O nas
Kontakt

Mieszkańcy przedmieść Paryża wyrażają mieszane uczucia w związku z Igrzyskami Olimpijskimi

Laura Kowalczyk

volunteers carrying flags of Olympic teams on the Iena Bridge in Paris, France, during the opening ceremony of the 2024 Summer Olympics, Friday, July 26, 2024.

Wiele wydarzeń Igrzysk Olimpijskich nie odbywa się w Paryżu, ale na przedmieściach stolicy. Te przedmieścia wyrażają mieszane emocje na temat tego, jak Igrzyska na nie wpływają.

Mieszkańcy przedmieść Paryża wyrażają mieszane uczucia w związku z Igrzyskami Olimpijskimi, opisując rozdźwięk między ich życiem a samym wydarzeniem.

Wiele wydarzeń olimpijskich odbywa się na przedmieściach stolicy Francji.

Zawody sportowe odbywają się w pięciu podmiejskich lokalizacjach, w tym na Stade de France w Saint-Denis.

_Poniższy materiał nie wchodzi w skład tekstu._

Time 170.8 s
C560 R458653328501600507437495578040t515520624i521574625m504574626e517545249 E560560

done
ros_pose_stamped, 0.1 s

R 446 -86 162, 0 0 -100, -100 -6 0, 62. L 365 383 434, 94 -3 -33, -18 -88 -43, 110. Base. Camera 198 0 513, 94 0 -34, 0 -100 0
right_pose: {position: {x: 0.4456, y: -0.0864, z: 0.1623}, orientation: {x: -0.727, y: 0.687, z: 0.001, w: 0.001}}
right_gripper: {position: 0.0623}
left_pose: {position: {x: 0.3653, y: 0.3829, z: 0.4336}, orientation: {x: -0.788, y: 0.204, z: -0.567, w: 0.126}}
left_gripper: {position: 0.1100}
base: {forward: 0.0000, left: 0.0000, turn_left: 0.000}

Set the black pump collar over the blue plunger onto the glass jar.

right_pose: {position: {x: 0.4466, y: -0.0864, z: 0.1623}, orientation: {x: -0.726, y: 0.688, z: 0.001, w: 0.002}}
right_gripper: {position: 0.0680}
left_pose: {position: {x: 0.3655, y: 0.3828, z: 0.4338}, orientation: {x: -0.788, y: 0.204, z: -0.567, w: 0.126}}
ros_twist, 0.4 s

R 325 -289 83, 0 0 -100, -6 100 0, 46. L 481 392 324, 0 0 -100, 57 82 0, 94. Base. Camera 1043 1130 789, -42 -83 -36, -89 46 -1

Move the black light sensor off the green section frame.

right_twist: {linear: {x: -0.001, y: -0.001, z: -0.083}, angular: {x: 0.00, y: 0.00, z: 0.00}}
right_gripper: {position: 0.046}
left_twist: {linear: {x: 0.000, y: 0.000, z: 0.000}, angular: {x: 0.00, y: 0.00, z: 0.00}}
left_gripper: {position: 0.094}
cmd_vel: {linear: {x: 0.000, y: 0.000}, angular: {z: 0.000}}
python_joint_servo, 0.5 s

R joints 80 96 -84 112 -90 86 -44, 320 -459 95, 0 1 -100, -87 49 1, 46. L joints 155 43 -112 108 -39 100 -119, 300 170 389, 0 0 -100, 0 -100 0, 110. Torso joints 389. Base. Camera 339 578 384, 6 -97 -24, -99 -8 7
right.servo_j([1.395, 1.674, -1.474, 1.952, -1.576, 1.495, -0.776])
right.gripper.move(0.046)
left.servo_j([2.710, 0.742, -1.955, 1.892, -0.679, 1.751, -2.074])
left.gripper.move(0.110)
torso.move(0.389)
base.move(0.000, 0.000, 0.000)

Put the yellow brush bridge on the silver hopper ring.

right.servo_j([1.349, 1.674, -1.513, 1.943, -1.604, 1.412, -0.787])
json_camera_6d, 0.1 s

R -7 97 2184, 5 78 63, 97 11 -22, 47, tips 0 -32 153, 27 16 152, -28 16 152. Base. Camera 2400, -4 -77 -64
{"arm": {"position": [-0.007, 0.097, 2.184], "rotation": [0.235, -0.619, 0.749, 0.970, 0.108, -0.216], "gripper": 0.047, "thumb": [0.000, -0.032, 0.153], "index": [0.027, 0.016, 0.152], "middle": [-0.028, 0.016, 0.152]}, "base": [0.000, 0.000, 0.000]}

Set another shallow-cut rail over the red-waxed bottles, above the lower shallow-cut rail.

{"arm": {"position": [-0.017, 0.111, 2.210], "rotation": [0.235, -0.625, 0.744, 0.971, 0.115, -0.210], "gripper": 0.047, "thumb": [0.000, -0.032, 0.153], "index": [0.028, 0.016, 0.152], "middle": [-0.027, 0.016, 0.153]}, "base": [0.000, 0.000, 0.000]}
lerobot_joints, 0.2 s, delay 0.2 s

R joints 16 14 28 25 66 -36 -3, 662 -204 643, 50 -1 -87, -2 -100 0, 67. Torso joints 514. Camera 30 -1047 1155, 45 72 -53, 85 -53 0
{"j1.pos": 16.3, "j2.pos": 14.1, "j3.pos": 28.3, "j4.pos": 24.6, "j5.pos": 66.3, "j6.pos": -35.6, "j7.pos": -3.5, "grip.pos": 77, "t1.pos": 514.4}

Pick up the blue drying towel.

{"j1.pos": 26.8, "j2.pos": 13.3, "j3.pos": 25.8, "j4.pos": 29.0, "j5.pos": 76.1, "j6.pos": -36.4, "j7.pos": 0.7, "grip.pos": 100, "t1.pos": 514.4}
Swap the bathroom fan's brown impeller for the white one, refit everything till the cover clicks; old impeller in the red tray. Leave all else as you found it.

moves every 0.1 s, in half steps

Jedenaście dodatkowych ośrodków treningowych znajduje się na przedmieściach Paryża, a także w siedzibie i wiosce olimpijskiej.

Niektórzy paryżanie mieszkają w pobliżu obiektów, w których odbywają się zawody, ale rzadko mają możliwość uczestniczenia w nich.

„Wielu mieszkańców nie stać na bilety na mecze. Chcemy zapobiec frustracjom z tego powodu. Tutaj mogą naprawdę doświadczyć meczów” – powiedział radny miejski Tremblay-en-France Michel Bodard, którego gmina zbudowała strefę kibica.

W strefach dla kibiców organizowane są zajęcia sportowe, a mieszkańcy przedmieść mogą za darmo oglądać rozgrywki na żywo na dużych ekranach.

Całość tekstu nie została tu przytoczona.